Inside the new bookstore section of the lobby at the Transamerica Pyramid in San Francisco, Calif. on December 14, 2023. ADAM PARDEE
The developer cinched city approval for the second phase of renovations Dec. 14; it expects to finish construction in 2026. City planning staff wrote that the improvements to Mark Twain Alley, where Shvo wants to create a new open space, would deliver one of the only ground-level public open spaces in downtown San Francisco with “extensive greenery.”\
Landmark office buildings like the Transamerica Pyramid often appeal to tenants in sectors like law, private equity and venture capital, said Alexander Quinn, senior director of research for Northern California at real estate services firm JLL — that is, tenants who tend to seek out “higher-profile space” and are willing to pay up for it. JLL’s Chris Roeder, Carlye Parker and Matt Shewey are handling leasing in the building.

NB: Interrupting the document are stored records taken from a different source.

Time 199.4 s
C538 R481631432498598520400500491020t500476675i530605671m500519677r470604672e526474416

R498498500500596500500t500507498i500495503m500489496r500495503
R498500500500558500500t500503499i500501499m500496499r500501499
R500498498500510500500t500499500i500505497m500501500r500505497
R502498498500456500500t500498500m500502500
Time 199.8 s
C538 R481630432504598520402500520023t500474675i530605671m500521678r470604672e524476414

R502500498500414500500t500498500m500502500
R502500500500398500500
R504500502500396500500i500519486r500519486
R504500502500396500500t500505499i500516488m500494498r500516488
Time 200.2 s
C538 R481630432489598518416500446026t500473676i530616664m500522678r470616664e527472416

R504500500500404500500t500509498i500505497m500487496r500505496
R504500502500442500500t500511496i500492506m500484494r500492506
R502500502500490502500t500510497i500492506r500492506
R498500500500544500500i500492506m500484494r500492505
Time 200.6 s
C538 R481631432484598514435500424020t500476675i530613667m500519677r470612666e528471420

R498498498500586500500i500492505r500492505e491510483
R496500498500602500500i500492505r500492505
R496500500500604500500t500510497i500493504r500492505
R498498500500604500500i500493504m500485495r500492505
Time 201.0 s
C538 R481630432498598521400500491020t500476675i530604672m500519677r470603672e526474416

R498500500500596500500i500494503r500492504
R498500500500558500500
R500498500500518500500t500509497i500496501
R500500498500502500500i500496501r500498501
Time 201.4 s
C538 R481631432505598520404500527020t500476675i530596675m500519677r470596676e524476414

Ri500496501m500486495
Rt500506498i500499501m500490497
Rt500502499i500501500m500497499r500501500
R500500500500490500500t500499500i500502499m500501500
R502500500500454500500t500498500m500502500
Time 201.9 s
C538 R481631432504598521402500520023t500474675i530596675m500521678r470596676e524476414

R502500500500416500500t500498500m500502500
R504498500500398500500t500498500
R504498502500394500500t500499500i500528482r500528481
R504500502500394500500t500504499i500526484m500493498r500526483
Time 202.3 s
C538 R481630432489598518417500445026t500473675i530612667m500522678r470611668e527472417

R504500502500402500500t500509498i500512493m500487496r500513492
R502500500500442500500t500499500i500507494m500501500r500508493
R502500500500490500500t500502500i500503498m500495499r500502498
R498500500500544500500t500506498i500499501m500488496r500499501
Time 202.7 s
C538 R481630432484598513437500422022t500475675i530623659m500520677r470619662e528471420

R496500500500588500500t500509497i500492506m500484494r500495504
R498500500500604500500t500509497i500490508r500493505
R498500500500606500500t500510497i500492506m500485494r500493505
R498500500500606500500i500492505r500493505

Shvo said in mid-December it has done “multiple” lease deals over $200 per square foot — some as high as $275 per square foot — and expects that its next deal will come in around $300 per square foot. Based on top rents achieved, those rates make the building the second-most expensive in the country, per data from JLL, behind only Manhattan’s 425 Park Ave. “Trophy” rents in San Francisco typically clock in anywhere from $100 to $125 per square foot.
“Transamerica definitely has its own cachet, and as that gets reenvisioned, we imagine it’ll only build on that as a landmark building,” Quinn said. Among the other San Francisco office properties that fall into the same exclusive category: Salesforce Tower, One Market, Four Embarcadero Center, and 555 California St.
“They’re iconic enough where you could say, ‘I’m at this building,’ and most people would know what you were talking about,” Quinn said, adding many of those properties also offer high-touch services like fitness space, valet parking and other tenant-exclusive amenities. Shvo, for one, plans a tenants-only bar on the Pyramid’s top floor.
Transamerica Pyramid TODD JOHNSON | SAN FRANCISCO BUSINESS TIMES
The firm’s vision for Transamerica is somewhat reminiscent of Manhattan’s Empire State Building — another office property that has become a symbol of its city and a bustling tourist destination. Shvo says he takes no offense to the categorization: Tourists, he said, flock to see and experience things that they can’t find in other places.
“I think that’s what we set out to do. You can’t get this anywhere else, even not in New York,” Shvo said, looking out over the redwood grove. He hesitated. “I mean, you have Central Park. But I don’t own Central Park.”
Correction/Clarification
An earlier version of this article misstated the timeline for construction at 545 Sansome. It is due to be completed by 2026.